There is a long way to go until we achieve the high levels of OST coverage that currently exist in some settings such as the UK and Australia. Data from the last systematic review of intervention coverage among PWID suggested that the worldwide coverage of OST was at best 8%[16], and although many countries have since initiated OST programmes, recent data continue to show inadequate coverage of OST in most settings[17]. This raises the spectre of the potential enormous size of the global prevention gap.
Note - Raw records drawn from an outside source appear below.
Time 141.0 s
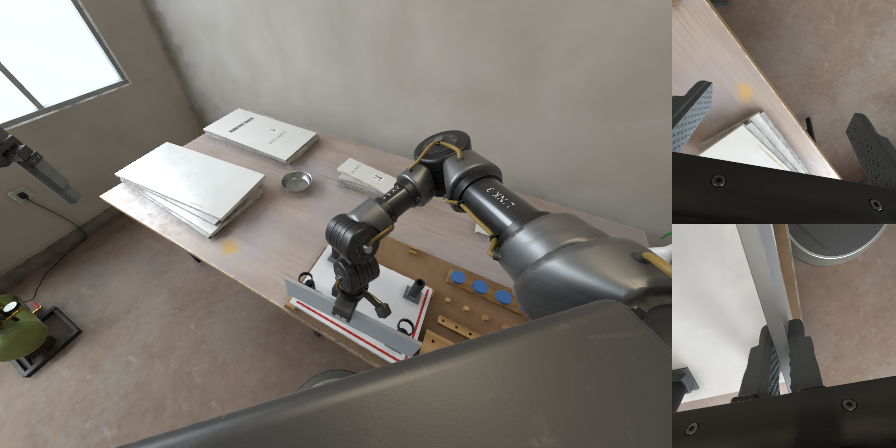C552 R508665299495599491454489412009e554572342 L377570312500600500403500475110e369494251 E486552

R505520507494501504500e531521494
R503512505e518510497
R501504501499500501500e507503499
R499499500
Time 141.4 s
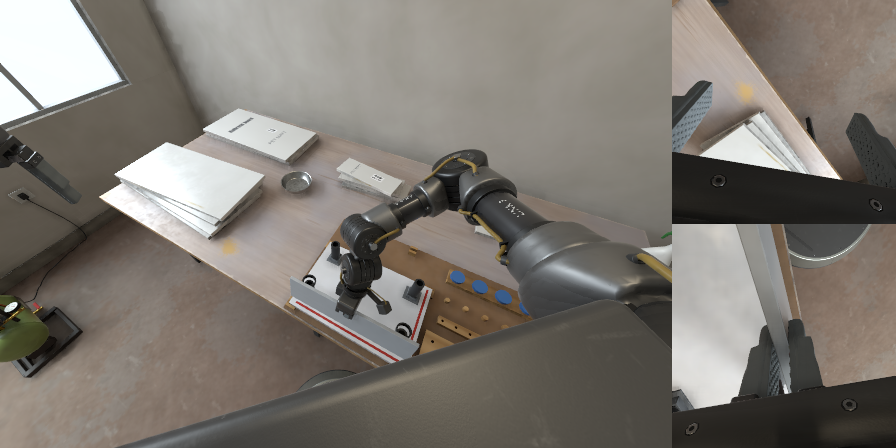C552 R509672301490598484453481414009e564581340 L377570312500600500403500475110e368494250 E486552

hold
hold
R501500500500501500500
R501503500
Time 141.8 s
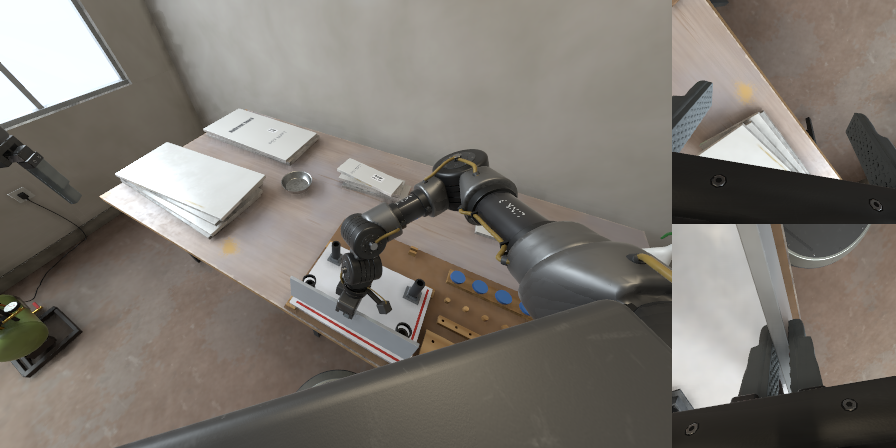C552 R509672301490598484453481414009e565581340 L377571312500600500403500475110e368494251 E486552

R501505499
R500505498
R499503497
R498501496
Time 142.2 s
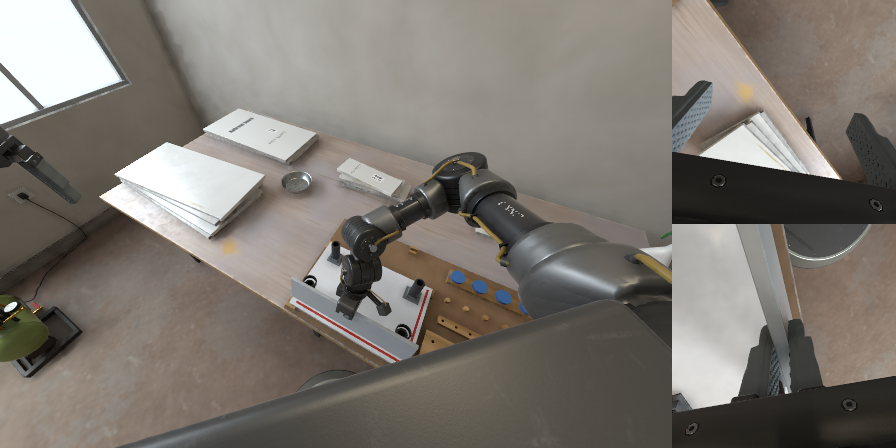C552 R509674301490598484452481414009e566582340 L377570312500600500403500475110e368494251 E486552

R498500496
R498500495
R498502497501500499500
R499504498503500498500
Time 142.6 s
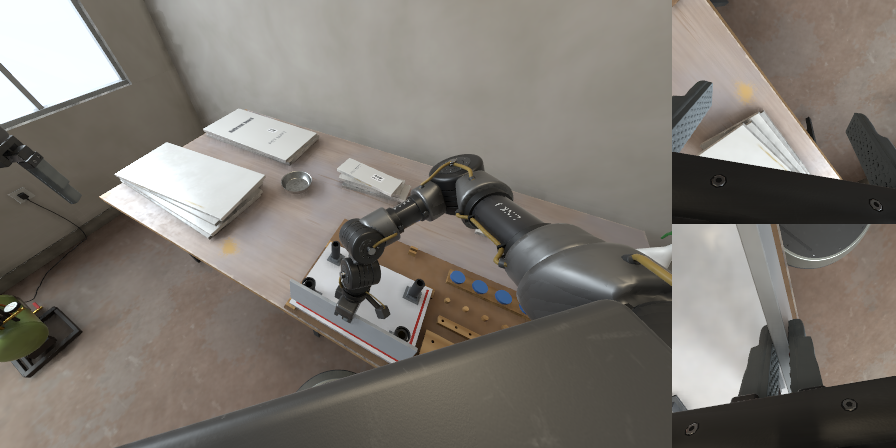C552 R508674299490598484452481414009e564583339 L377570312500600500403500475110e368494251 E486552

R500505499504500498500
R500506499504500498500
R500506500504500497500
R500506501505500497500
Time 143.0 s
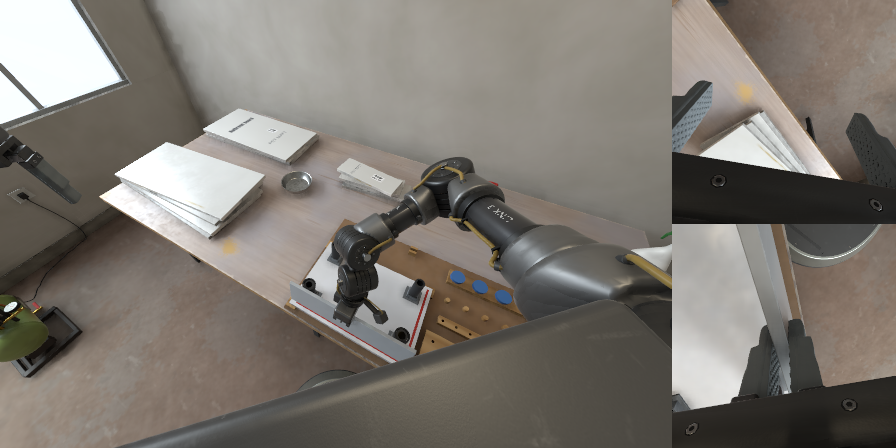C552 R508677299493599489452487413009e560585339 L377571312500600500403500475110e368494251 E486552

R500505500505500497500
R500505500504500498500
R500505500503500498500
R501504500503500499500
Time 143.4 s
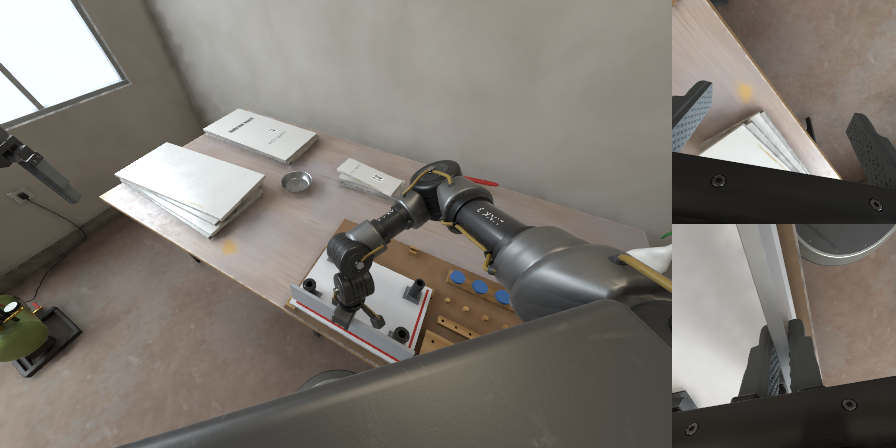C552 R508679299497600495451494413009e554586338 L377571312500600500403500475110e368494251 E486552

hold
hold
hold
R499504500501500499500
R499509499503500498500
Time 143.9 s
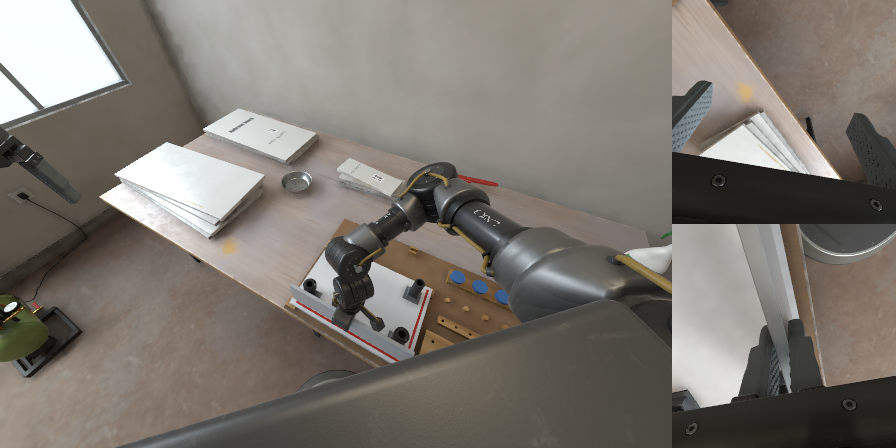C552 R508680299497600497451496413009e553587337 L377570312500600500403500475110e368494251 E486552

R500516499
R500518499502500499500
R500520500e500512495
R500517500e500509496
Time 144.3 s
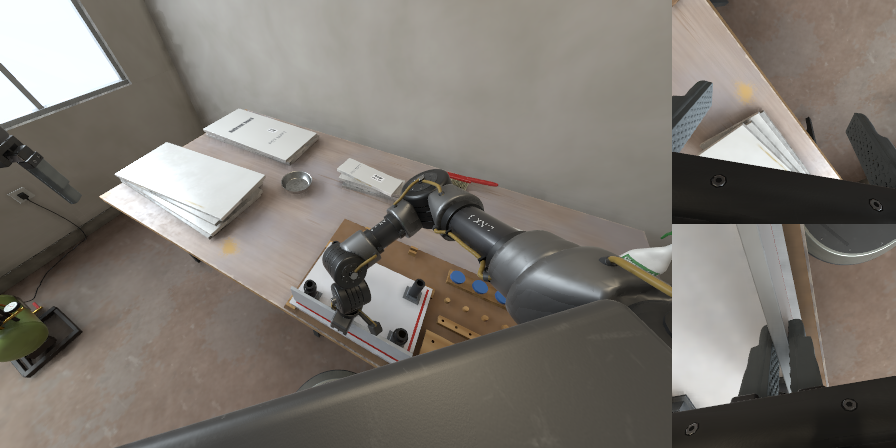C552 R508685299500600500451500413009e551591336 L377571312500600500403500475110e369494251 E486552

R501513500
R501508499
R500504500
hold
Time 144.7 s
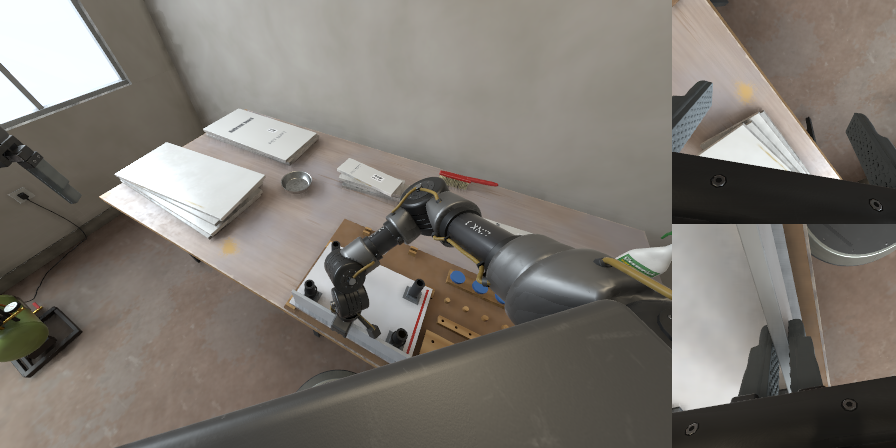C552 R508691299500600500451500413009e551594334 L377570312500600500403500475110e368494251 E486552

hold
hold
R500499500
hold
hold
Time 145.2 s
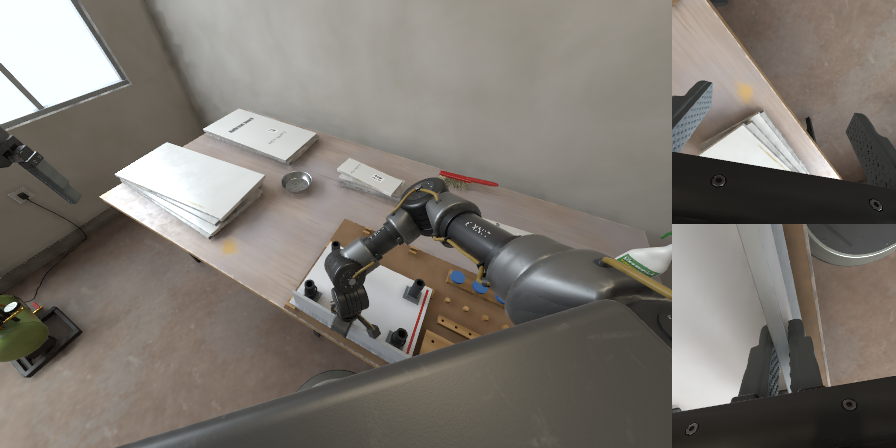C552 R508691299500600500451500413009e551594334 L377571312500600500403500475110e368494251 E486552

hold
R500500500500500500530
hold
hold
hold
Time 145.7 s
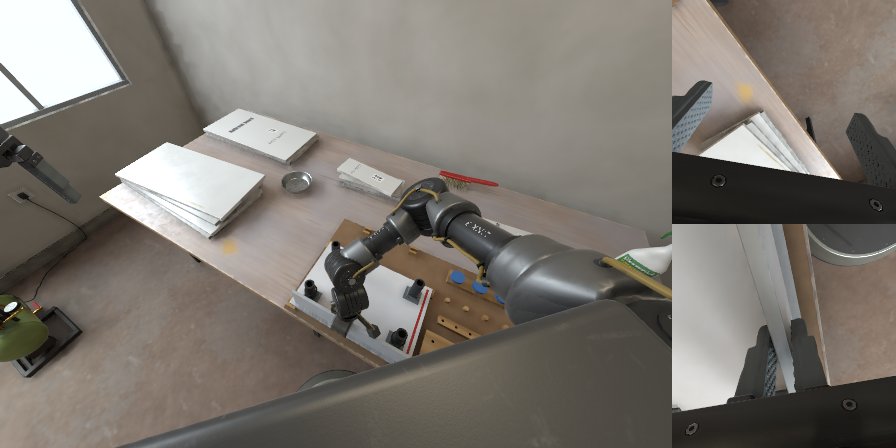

For example, adapted results from our previous modelling analysis[15] suggest scaling up OST worldwide could avert between 1 and 2 million HCV infections over the next 10 years if it was scaled up from less than 10% to 50% coverage (8 million) of all PWID. Although these calculations warrant more detailed modelling to capture the heterogeneities in different epidemics, they nonetheless highlight the substantial potential prevention benefit of scaling up OST.

It is important to note, however, that although recent results suggest that OST is an essential component of any future HCV prevention strategy, it is not the only answer to HCV prevention. HCV prevalence remains persistently high in many countries despite high coverage of OST and needle and syringe distribution. It is likely that only by also scaling up antiviral treatment and prophylactic vaccine development for HCV that prevalence can be significantly reduced[18, 19].